Regulatory obligations of the local sponsor

The regulatory obligations of the local sponsor are as follows:

• Obtain Clinical Trial Authorisation (CTA), acceptance of Clinical Trial Notification (CTN) or Clinical Trial Certificate (CTC) for the clinical trial
• Obtain approval for, or acceptance of notification of, substantial amendments to the clinical trial
• Ensure that information in the Investigator’s Brochure (IB) is concise, objective and kept up to date
• Ensure that the clinical trial is conducted by or under the oversight of a qualified PI
• Ensure that the clinical trial is conducted at location(s) specified in the clinical trial application
• Carry out the duties and functions of the sponsor, and ensures any person to whom the sponsor has allocated trial-related activities does so in accordance with the principles of Good Clinical Practice (GCP)
• Put and keep in place arrangements to ensure compliance with the principles of GCP
• Ensure appropriate investigational and auxiliary product labelling
• Keep adequate essential records
• Notify us of the trial status (including the suspension, termination and/or conclusion of the trial) within the stipulated timelines
• Notify us of serious breaches within the stipulated timelines
• Notify us of urgent safety measures taken to protect trial participants against immediate hazard within the stipulated timelines
• Report unexpected serious adverse drug reactions and medical devices adverse events within the stipulated timelines
• Submit final report within the stipulated timelines 

The sponsor may transfer any of the above duties and functions to another company, but any such arrangement does not affect the responsibility of the sponsor.

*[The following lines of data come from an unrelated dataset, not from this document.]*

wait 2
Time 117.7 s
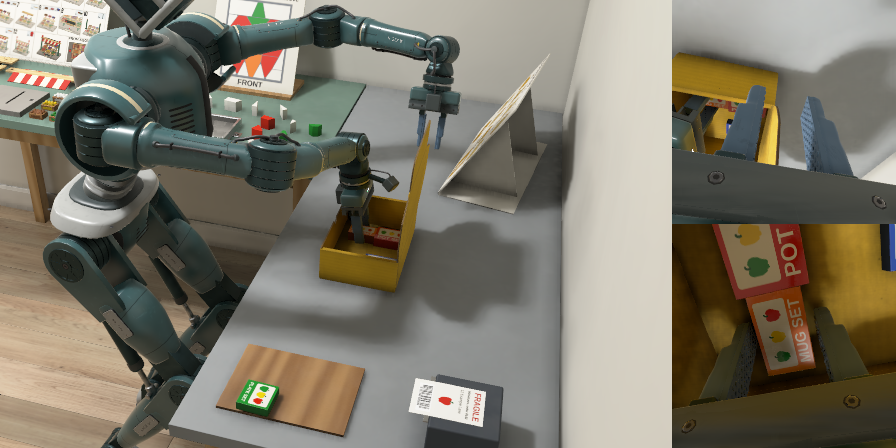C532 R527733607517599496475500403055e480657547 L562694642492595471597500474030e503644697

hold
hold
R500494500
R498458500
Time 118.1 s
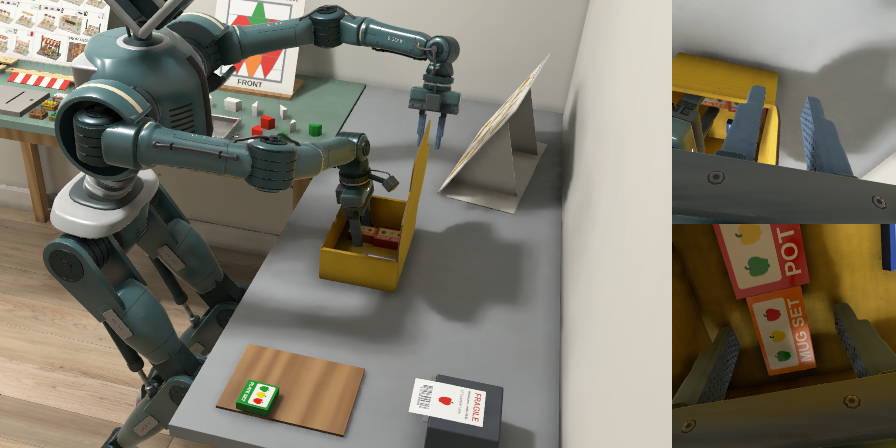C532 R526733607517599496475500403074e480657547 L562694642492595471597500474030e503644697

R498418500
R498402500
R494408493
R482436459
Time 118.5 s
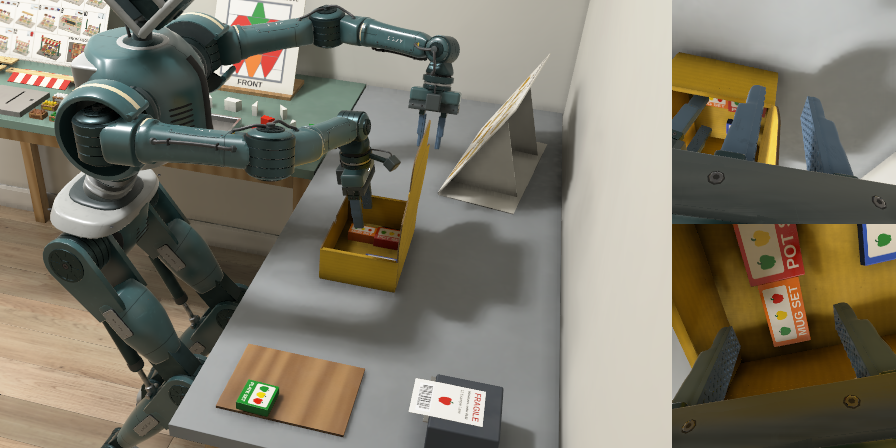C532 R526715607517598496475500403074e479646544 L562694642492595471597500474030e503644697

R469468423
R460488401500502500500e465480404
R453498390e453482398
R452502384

Additional regulatory obligations for multi-sponsor investigator-initiated trials

For multi-sponsor investigator-initiated trials (MS IITs), where the same clinical trial is conducted at more than one local investigator site, the lead sponsor and participating site sponsor(s) have additional regulatory obligations in addition to the sponsor regulatory obligations described above.

The additional regulatory obligations of a lead sponsor are as follows:

• Coordinate all regulatory submissions and notifications to us (e.g. CTA/CTN/CTC applications, amendments, serious breaches, urgent safety measures, unexpected serious adverse drug reactions, trial status reports, final reports, etc)
• Conduct safety evaluation of the investigational product on an ongoing basis during the trial
• Promptly notify all participating site sponsors and all principal investigators of any information or findings that could adversely affect participants’ safety or impact conduct of trial

The additional regulatory obligations of a participating site sponsor are as follows:

• Provide all relevant information to the lead sponsor that is necessary for the lead sponsor to perform trial-related regulatory submissions and notifications to us
• Report immediately to the lead sponsor any serious adverse event (SAE) at the participating site, or any finding that could adversely affect trial participant safety or impact conduct of trial 

Refer to our Guidance on Multi-sponsor Investigator-initiated Trials257 KB for more details.

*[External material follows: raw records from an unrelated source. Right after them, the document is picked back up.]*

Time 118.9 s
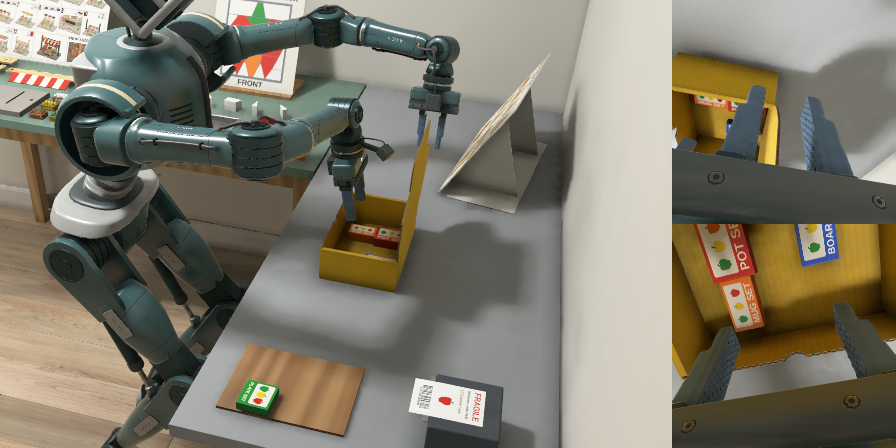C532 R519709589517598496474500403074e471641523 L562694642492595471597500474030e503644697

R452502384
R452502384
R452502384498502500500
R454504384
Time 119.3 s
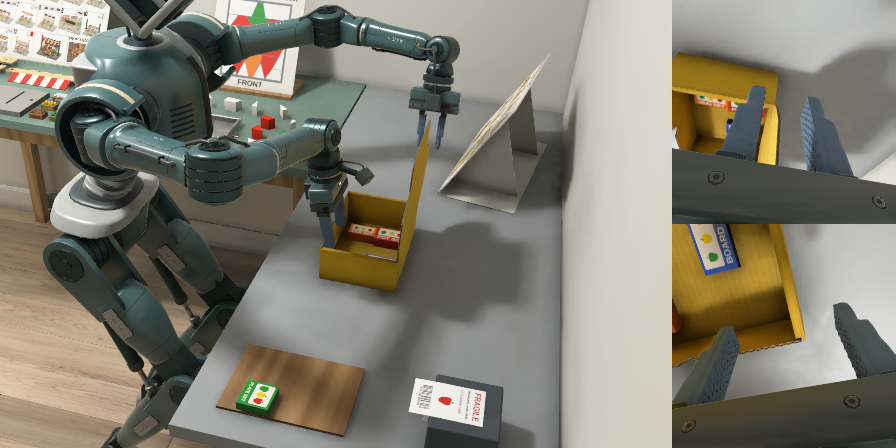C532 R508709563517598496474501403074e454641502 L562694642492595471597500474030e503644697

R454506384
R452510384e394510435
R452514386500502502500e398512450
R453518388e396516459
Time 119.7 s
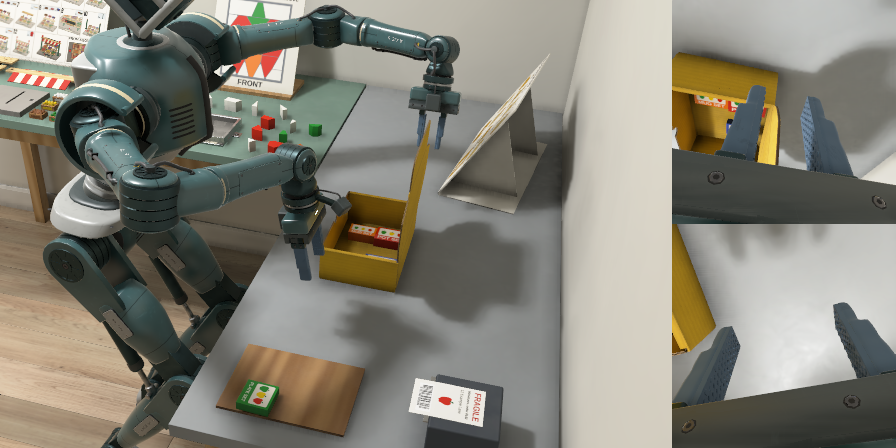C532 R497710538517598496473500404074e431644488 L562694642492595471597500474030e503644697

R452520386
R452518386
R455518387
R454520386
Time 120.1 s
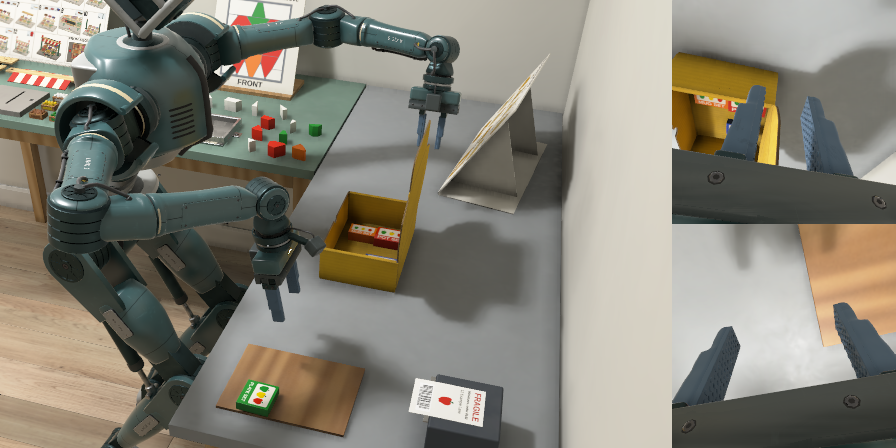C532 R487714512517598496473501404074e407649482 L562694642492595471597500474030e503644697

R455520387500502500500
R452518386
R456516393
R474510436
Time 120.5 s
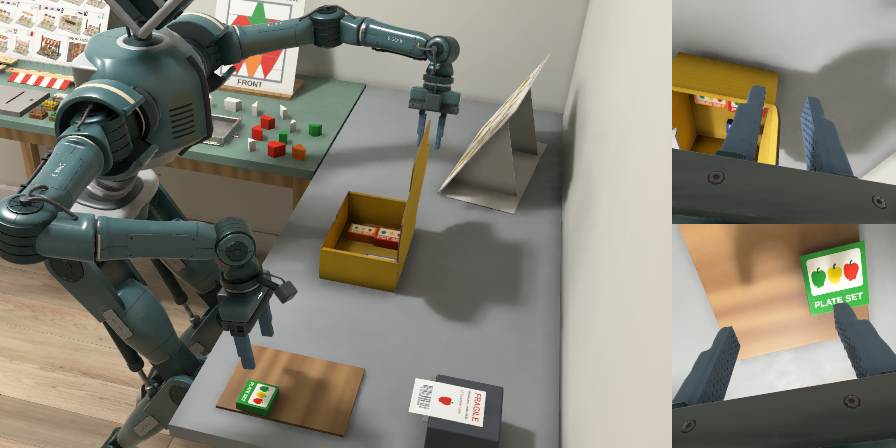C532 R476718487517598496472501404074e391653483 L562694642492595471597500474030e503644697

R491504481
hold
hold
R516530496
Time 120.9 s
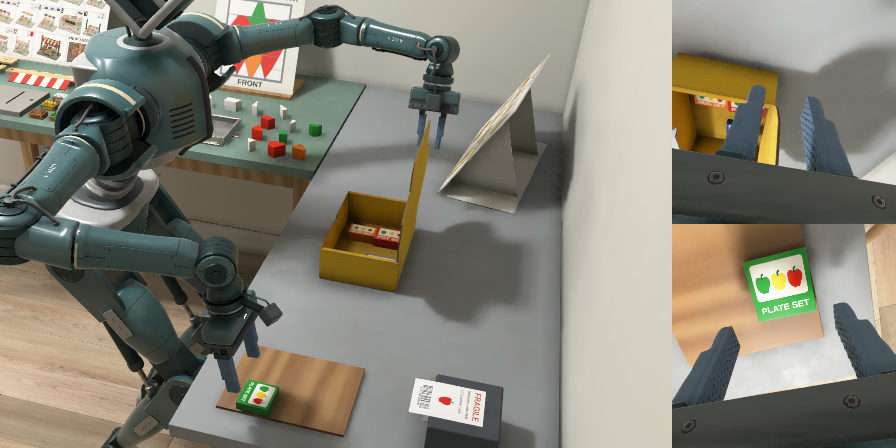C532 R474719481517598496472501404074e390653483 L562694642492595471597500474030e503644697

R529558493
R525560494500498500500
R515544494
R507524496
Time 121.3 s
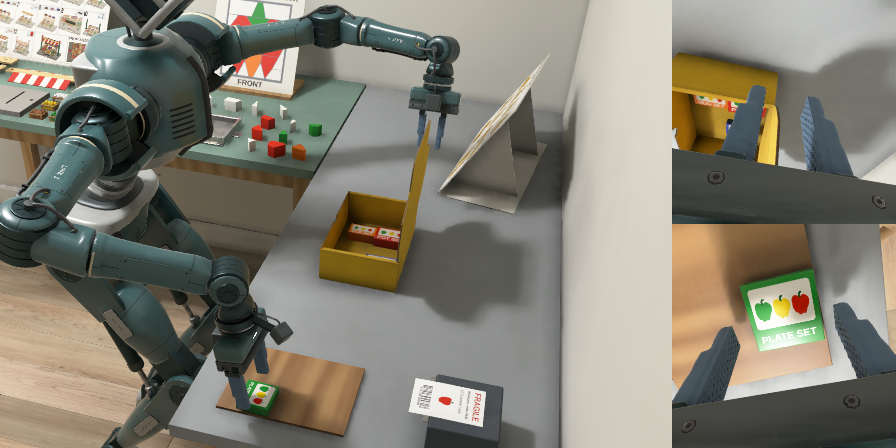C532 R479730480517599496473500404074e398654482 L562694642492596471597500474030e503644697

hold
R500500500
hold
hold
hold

Requirement for regulatory submissions

All regulatory submissions should be done online via PRISM. The sponsor should have the following credentials before accessing the e-service: 

• CRIS company account
• Corppass or HSA PIN

Sponsor Oversight

The sponsor may transfer its sponsor activities to third parties (e.g., service providers) but retains the overall responsibility for all sponsor activities.

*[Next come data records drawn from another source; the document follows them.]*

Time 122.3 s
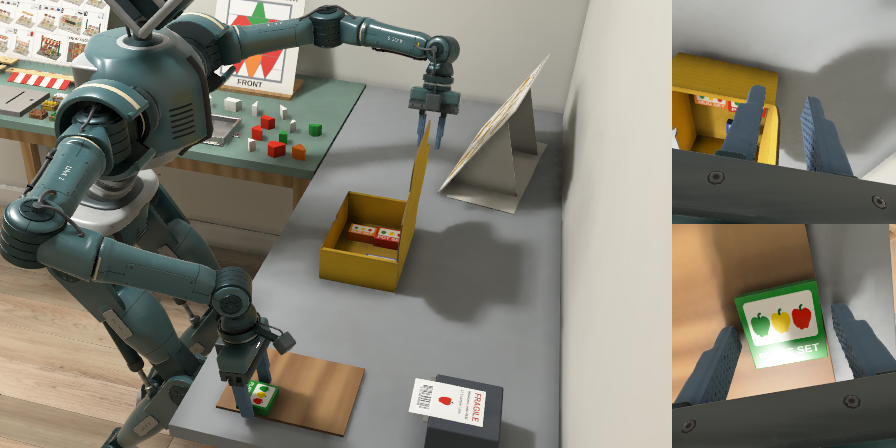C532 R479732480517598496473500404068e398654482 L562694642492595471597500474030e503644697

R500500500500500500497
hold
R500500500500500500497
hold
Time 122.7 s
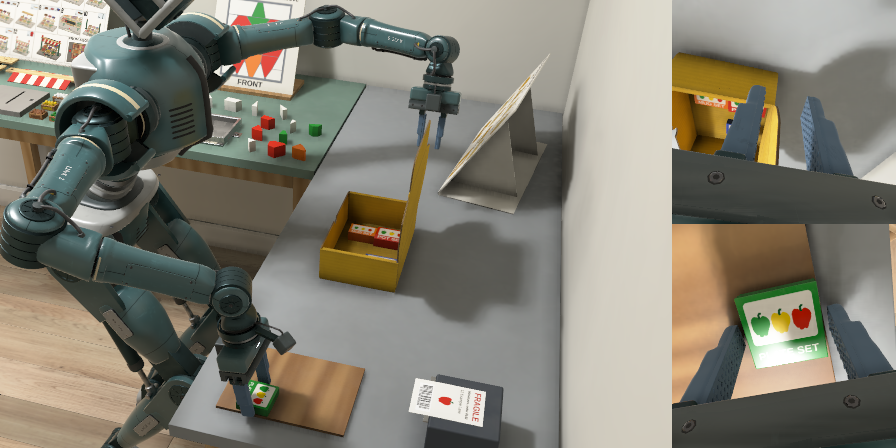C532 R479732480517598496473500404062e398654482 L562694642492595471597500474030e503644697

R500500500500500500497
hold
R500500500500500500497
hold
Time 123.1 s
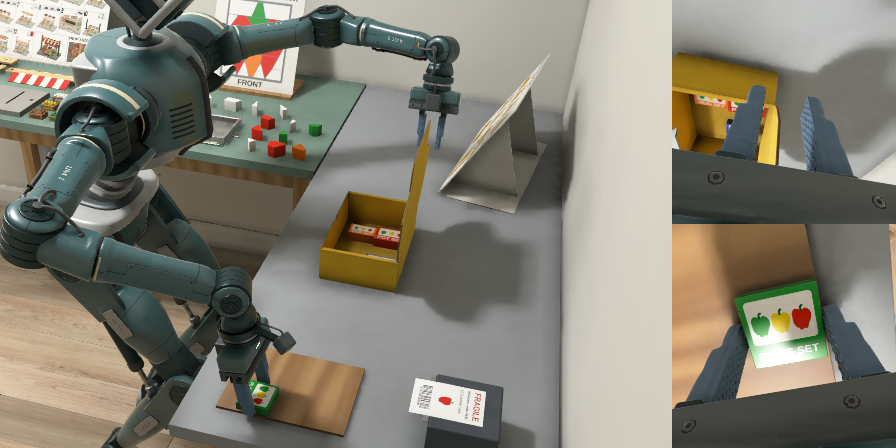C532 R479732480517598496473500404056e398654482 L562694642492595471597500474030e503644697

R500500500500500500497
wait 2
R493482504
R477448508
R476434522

The sponsor should establish agreements with investigators and service providers. The agreements should define the roles, activities and responsibilities for the clinical trial and be documented appropriately prior to initiating the activities.

The sponsor should maintain appropriate oversight of the trial to ensure that the trial design, trial conduct, processes undertaken and the information and data generated are of sufficient quality to ensure reliable trial results, participants' safety and appropriate decision making.

The range and extent of sponsor oversight measures should be:

• fit for purpose; and
• tailored to the complexity of and risks associated with the trial.

The selection and oversight of investigators and service providers are fundamental features of the sponsor oversight process. It includes quality assurance and quality control processes relating to the trial-related activities of investigators and service providers.

Some examples of sponsor oversight include:

• Establishing, implementing and maintaining SOPs
• Ensuring that staff are adequately qualified and trained to perform the trial-related duties and functions
• Performing service provider qualification audits for selection of service providers
• Performing investigator site qualification visits for selection of investigators
• Conducting investigator site monitoring
• Conducting centralised monitoring
• Determining the criteria for important protocol deviations
• Ensuring that decisions related to the trial have been assessed for their impact on the rights, safety and well-being of participants, and the reliability of trial results
• Ensuring appropriate and timely escalation and follow up of issues to allow implementation of actions in a timely manner
• Establishing committees, including:
  • Independent Data Monitoring Committee (IDMC) to assess the progress of a trial, including the safety data and the efficacy endpoints, at intervals and to recommend to the sponsor whether to continue, modify or stop a trial; and/or
  • Endpoint assessment/adjudication committee in certain trials to review endpoints reported by investigators to determine whether the endpoints meet protocol-specified criteria
• Maintaining essential records

Monitoring of clinical trials

Monitoring is one of the principal quality control activities by a sponsor.

The aim of monitoring is to ensure:

• The rights, safety and well-being of participants;
• The reliability of trial results; and
• The trial is conducted in compliance with the protocol, applicable regulations, GCP and standard operating procedures (SOPs).

Monitoring may include the following types of monitoring, depending on the monitoring strategy and the design of the clinical trial:

• Investigator site monitoring, which involves evaluation of the trial-related activities at the investigator site by the Monitor. Investigator site monitoring may be conducted on-site or remotely;
• Centralised monitoring, which involves evaluation of accumulated data, performed in a timely manner, by the sponsor's qualified and trained persons (e.g., medical monitor, data scientist/data manager, biostatistician).

The sponsor should adopt a proportionate, risk-based approach to determine the appropriate extent and nature of monitoring. Factors such as the objective, purpose, design, complexity, blinding, number of trial participants, investigational product, current knowledge of the safety profile and endpoints of the trial should be considered.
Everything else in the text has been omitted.